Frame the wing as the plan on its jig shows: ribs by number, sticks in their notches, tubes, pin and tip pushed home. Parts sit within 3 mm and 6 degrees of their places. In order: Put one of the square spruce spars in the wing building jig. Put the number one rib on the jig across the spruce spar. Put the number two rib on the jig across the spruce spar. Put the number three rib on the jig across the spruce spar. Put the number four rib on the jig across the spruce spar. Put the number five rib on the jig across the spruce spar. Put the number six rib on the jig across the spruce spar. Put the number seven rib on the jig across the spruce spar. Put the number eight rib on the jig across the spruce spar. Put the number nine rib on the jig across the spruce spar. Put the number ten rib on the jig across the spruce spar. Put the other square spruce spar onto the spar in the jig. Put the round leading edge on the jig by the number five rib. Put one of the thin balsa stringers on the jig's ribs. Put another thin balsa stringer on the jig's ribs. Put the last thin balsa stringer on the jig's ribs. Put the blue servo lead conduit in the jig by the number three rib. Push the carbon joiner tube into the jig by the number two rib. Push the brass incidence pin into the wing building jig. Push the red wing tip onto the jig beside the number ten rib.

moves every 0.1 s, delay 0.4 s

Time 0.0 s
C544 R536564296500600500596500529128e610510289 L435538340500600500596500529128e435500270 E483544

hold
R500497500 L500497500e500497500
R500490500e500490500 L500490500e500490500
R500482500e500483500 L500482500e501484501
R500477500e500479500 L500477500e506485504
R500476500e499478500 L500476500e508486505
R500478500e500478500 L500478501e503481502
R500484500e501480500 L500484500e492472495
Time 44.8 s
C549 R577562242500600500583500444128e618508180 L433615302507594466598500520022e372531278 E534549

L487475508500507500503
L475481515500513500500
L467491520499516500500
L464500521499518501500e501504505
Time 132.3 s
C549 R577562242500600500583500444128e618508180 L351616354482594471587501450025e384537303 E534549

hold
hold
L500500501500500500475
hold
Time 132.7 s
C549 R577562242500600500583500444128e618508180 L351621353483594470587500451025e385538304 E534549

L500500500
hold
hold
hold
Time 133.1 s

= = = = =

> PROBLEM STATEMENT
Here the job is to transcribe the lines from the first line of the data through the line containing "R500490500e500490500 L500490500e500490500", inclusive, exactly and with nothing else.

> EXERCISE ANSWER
Frame the wing as the plan on its jig shows: ribs by number, sticks in their notches, tubes, pin and tip pushed home. Parts sit within 3 mm and 6 degrees of their places. In order: Put one of the square spruce spars in the wing building jig. Put the number one rib on the jig across the spruce spar. Put the number two rib on the jig across the spruce spar. Put the number three rib on the jig across the spruce spar. Put the number four rib on the jig across the spruce spar. Put the number five rib on the jig across the spruce spar. Put the number six rib on the jig across the spruce spar. Put the number seven rib on the jig across the spruce spar. Put the number eight rib on the jig across the spruce spar. Put the number nine rib on the jig across the spruce spar. Put the number ten rib on the jig across the spruce spar. Put the other square spruce spar onto the spar in the jig. Put the round leading edge on the jig by the number five rib. Put one of the thin balsa stringers on the jig's ribs. Put another thin balsa stringer on the jig's ribs. Put the last thin balsa stringer on the jig's ribs. Put the blue servo lead conduit in the jig by the number three rib. Push the carbon joiner tube into the jig by the number two rib. Push the brass incidence pin into the wing building jig. Push the red wing tip onto the jig beside the number ten rib.

moves every 0.1 s, delay 0.4 s

Time 0.0 s
C544 R536564296500600500596500529128e610510289 L435538340500600500596500529128e435500270 E483544

hold
R500497500 L500497500e500497500
R500490500e500490500 L500490500e500490500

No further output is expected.